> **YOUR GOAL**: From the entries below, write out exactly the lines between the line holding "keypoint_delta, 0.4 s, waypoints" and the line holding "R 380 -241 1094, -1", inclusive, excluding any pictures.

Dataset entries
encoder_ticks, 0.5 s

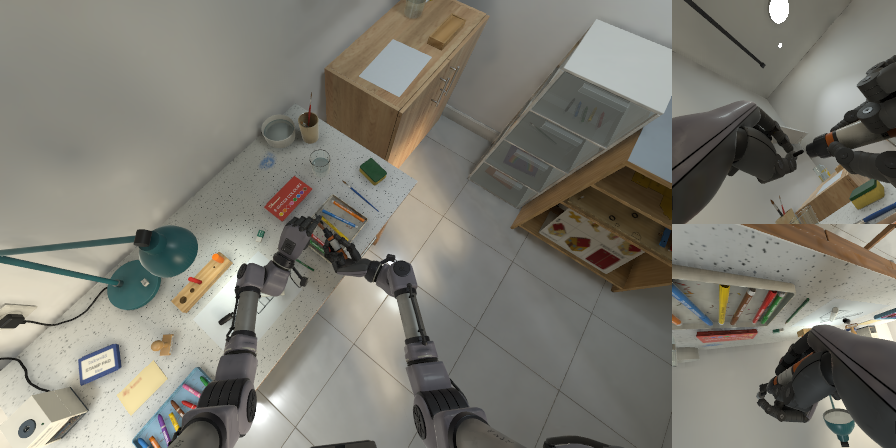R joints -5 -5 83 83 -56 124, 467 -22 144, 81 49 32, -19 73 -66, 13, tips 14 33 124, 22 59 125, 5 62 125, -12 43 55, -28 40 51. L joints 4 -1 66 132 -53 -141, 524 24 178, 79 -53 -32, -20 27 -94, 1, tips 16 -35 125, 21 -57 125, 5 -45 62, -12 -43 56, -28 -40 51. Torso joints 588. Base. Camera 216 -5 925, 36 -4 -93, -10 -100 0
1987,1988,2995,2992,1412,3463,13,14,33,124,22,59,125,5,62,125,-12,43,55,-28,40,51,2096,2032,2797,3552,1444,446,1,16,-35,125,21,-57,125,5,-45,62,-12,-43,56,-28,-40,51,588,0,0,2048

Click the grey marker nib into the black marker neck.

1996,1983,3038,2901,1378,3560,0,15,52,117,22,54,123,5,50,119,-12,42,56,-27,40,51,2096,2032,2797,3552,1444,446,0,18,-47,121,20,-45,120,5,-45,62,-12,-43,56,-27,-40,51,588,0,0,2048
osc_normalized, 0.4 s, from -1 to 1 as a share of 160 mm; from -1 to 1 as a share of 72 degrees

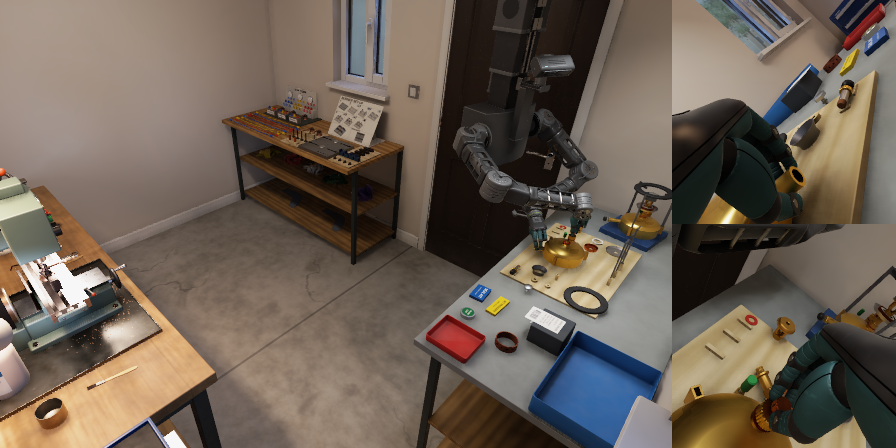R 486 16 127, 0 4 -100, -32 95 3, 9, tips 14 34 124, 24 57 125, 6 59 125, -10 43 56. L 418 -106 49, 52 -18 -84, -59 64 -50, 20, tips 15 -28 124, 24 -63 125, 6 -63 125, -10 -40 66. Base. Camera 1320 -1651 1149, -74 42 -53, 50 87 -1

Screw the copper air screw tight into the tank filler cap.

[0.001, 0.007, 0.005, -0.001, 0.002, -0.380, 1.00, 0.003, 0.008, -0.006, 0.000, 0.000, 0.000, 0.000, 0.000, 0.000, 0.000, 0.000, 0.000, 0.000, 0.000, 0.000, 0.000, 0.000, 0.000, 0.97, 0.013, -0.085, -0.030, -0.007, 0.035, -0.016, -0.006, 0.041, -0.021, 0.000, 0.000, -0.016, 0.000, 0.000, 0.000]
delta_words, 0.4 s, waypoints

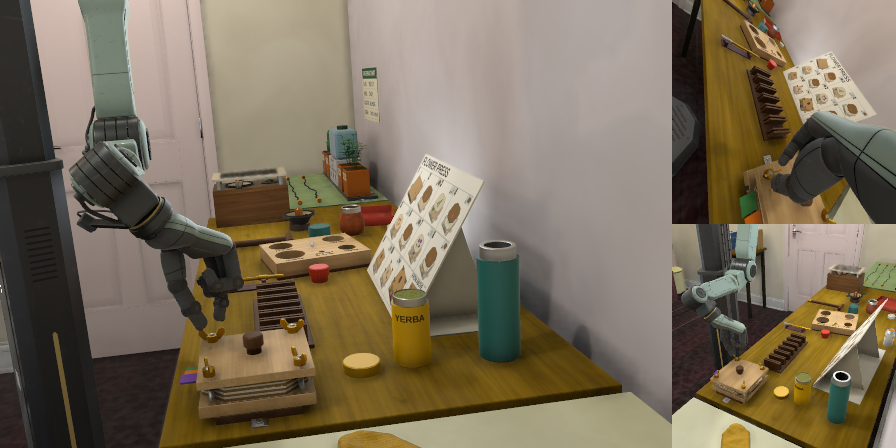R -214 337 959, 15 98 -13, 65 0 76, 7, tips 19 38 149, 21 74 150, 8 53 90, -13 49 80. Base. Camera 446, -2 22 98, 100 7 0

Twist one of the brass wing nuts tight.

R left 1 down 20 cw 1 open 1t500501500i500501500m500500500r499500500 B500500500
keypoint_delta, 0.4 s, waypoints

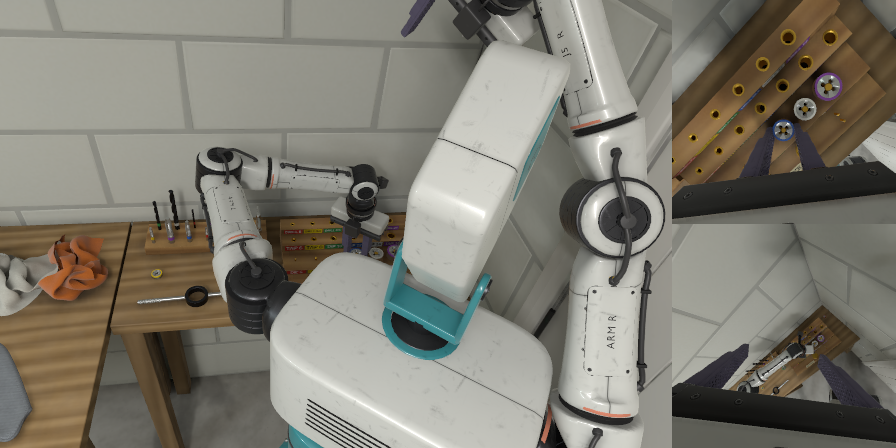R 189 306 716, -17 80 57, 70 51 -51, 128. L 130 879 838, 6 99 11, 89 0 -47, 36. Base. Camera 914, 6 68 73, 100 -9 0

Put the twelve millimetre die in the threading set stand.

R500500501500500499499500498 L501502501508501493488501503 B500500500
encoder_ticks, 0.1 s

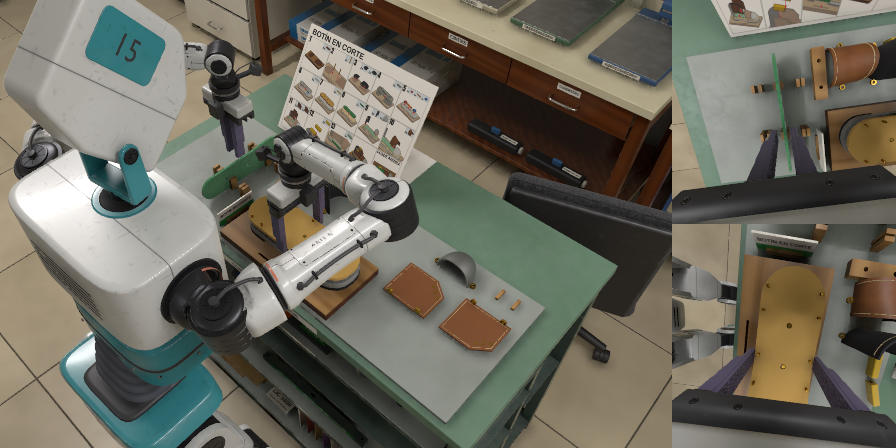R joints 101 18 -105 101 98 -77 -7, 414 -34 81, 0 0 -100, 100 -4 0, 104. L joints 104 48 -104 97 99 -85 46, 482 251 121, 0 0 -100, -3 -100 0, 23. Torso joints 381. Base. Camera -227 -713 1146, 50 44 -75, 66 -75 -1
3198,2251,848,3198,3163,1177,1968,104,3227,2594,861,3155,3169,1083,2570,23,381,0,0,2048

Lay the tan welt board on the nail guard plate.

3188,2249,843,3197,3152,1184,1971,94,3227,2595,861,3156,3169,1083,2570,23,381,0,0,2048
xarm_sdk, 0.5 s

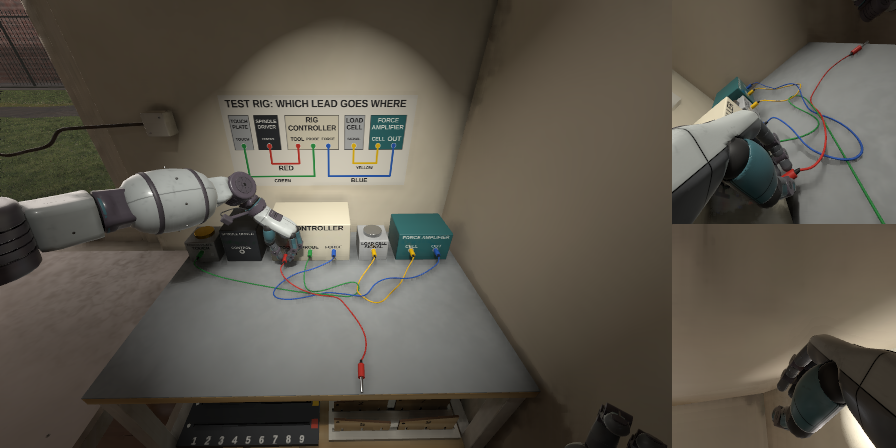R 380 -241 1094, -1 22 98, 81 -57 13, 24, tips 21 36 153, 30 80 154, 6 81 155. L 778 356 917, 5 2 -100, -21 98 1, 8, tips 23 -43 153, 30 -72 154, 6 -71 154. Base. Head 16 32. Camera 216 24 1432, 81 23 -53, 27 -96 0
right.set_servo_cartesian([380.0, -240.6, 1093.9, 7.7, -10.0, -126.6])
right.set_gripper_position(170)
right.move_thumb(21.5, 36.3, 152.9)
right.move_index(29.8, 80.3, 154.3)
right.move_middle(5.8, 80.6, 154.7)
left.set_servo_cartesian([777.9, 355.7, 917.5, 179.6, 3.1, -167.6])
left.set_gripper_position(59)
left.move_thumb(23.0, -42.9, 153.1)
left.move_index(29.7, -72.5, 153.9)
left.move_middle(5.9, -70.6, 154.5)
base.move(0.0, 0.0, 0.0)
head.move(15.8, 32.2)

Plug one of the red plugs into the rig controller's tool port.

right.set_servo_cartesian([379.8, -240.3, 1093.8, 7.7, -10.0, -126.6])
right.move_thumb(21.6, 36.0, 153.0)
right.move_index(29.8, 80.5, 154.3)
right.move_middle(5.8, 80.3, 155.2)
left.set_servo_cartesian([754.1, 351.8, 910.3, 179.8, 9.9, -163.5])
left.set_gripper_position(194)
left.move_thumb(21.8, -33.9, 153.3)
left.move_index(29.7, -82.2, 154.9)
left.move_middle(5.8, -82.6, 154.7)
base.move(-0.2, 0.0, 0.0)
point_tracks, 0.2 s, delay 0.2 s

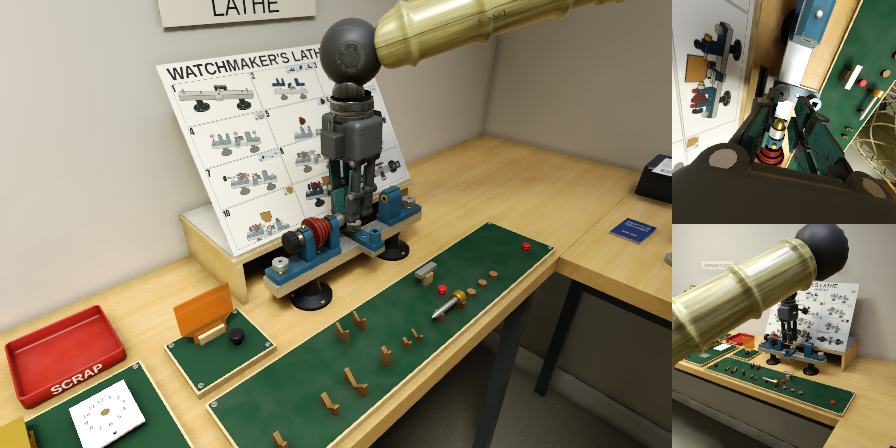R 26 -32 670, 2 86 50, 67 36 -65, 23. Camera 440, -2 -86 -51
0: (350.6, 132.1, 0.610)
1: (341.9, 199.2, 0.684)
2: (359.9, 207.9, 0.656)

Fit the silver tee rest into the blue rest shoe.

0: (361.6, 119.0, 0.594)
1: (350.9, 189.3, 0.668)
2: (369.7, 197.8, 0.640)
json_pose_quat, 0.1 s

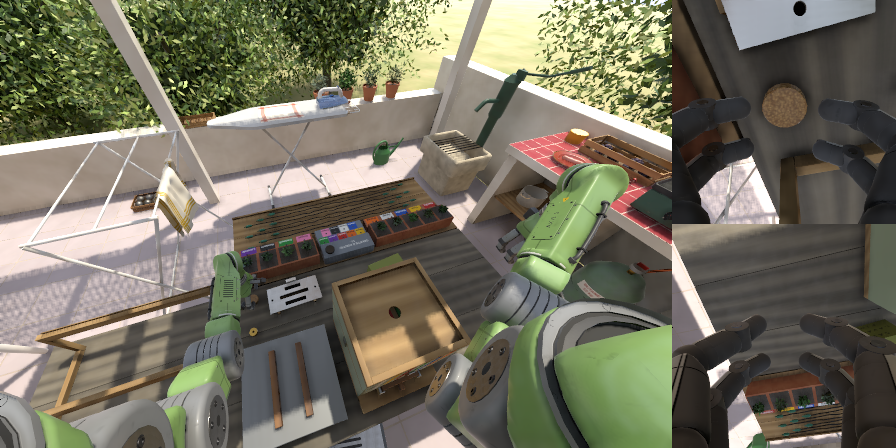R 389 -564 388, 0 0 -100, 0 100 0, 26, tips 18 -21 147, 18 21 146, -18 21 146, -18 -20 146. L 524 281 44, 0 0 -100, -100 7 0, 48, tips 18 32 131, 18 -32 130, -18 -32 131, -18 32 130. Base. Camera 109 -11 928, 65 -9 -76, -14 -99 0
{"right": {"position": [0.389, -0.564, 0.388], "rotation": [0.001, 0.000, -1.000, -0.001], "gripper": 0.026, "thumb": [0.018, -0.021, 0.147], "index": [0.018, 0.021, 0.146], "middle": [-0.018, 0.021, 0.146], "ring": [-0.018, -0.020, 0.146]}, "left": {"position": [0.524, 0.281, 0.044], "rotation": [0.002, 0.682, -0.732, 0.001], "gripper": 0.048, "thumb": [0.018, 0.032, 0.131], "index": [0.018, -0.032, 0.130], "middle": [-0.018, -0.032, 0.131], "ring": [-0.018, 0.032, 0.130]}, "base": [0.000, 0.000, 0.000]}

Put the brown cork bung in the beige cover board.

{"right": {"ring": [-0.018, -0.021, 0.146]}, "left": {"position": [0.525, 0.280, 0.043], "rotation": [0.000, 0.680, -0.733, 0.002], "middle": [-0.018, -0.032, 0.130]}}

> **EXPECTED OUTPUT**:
keypoint_delta, 0.4 s, waypoints

R 189 306 716, -17 80 57, 70 51 -51, 128. L 130 879 838, 6 99 11, 89 0 -47, 36. Base. Camera 914, 6 68 73, 100 -9 0

Put the twelve millimetre die in the threading set stand.

R500500501500500499499500498 L501502501508501493488501503 B500500500
encoder_ticks, 0.1 s

R joints 101 18 -105 101 98 -77 -7, 414 -34 81, 0 0 -100, 100 -4 0, 104. L joints 104 48 -104 97 99 -85 46, 482 251 121, 0 0 -100, -3 -100 0, 23. Torso joints 381. Base. Camera -227 -713 1146, 50 44 -75, 66 -75 -1
3198,2251,848,3198,3163,1177,1968,104,3227,2594,861,3155,3169,1083,2570,23,381,0,0,2048

Lay the tan welt board on the nail guard plate.

3188,2249,843,3197,3152,1184,1971,94,3227,2595,861,3156,3169,1083,2570,23,381,0,0,2048
xarm_sdk, 0.5 s

R 380 -241 1094, -1 22 98, 81 -57 13, 24, tips 21 36 153, 30 80 154, 6 81 155. L 778 356 917, 5 2 -100, -21 98 1, 8, tips 23 -43 153, 30 -72 154, 6 -71 154. Base. Head 16 32. Camera 216 24 1432, 81 23 -53, 27 -96 0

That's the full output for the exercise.